On Thu, 20 Dec 2012, Gershom Bazerman
On 12/20/12 10:05 PM, Jay Sulzberger wrote:
What does the code for going backwards looks like? That is, suppose we have an instance of Category with only one object. What is the Haskell code for the function which takes the category instance and produces a monoid thing, like your integers with 1 and usual integer multiplication? Could we use a "constraint" at the level of types, or at some other level, to write the code?
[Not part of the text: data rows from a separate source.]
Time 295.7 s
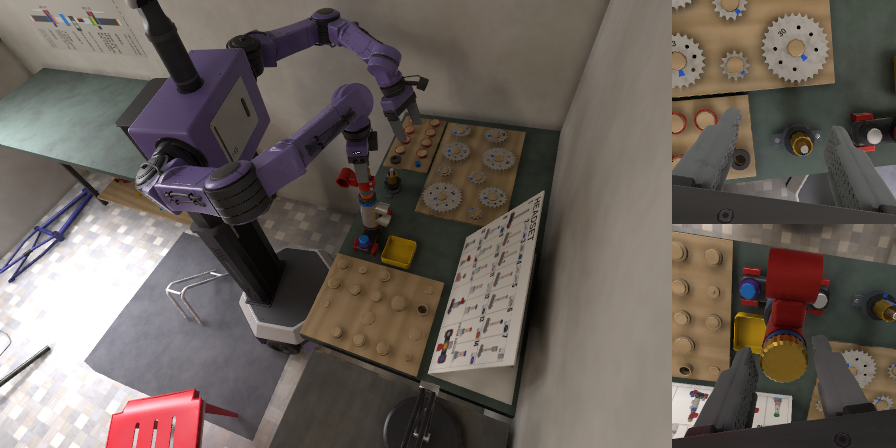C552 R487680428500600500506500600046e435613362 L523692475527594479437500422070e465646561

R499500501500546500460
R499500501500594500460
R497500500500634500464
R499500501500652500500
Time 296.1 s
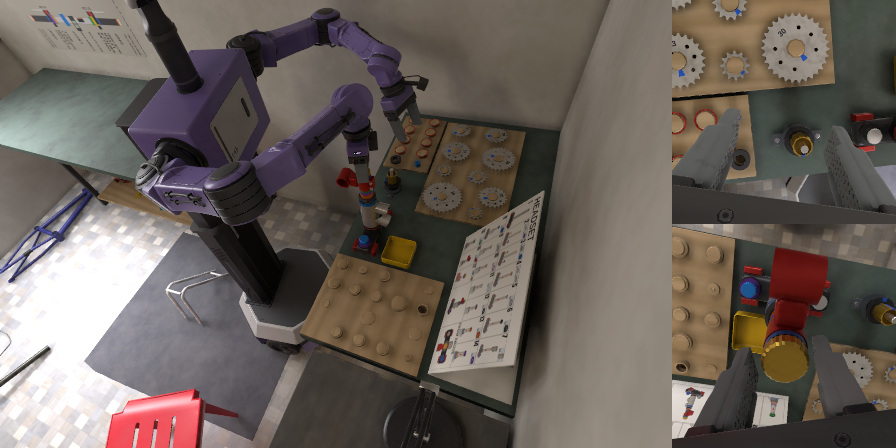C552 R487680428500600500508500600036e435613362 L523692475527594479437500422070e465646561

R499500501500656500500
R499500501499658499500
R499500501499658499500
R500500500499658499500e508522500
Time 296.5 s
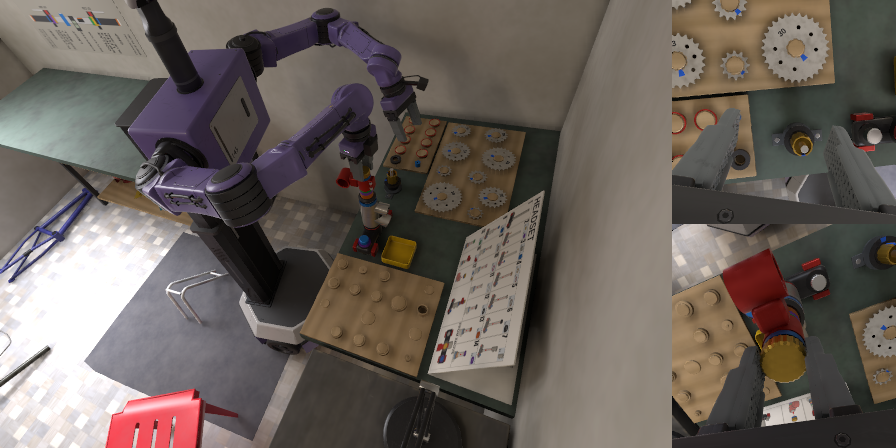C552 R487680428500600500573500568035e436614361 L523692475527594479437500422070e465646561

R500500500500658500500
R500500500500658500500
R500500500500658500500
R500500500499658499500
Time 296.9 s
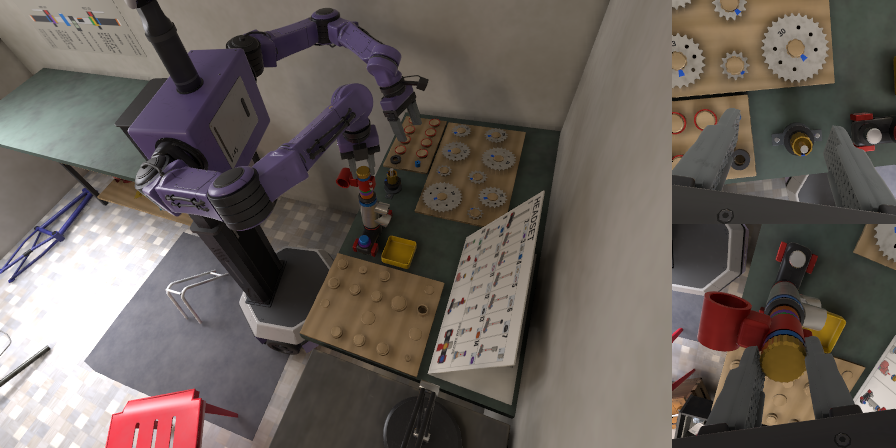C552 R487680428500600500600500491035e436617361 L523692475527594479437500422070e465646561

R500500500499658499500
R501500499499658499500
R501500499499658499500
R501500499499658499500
Here by "constraint" I mean something like a declaration that is a piece of Haskell source code, and not something the human author of the code uses to write the code. instance C.Category k => Monoid (k a a) where mempty = C.id mappend = (C..)
The above gives witness to the fact that, if I'm using the language correctly, if we choose any object (our "a") in any given category, this induces a monoid with the identity morphism as unit and composition of endomorphisms as append.
The standard libraries in fact provide this instance for the function arrow category (under a newtype wrapper):
newtype Endo a = Endo { appEndo :: a -> a }
instance Monoid (Endo a) where mempty = Endo id Endo f `mappend` Endo g = Endo (f . g)
--Gershom
Thanks, Gershom! I think I see. The Haskell code picks out the "isotropy/holonomy" monoid at the object a of any Haskell Category instance. actual old fashioned types remark: To get the holonomy semigroup^Wmonoid, interpolate a functor. I am glad that Haskell today smoothly handles this. ad paper on polymorphisms: I hope to post a rant against the misleading distinction between "parametric polymorphism" and "ad hoc polymorphism". Lisp will be used as a bludgeon in the only argument in the rant. The Four Things Which Must Be Distinguished will perform the opening number. oo--JS.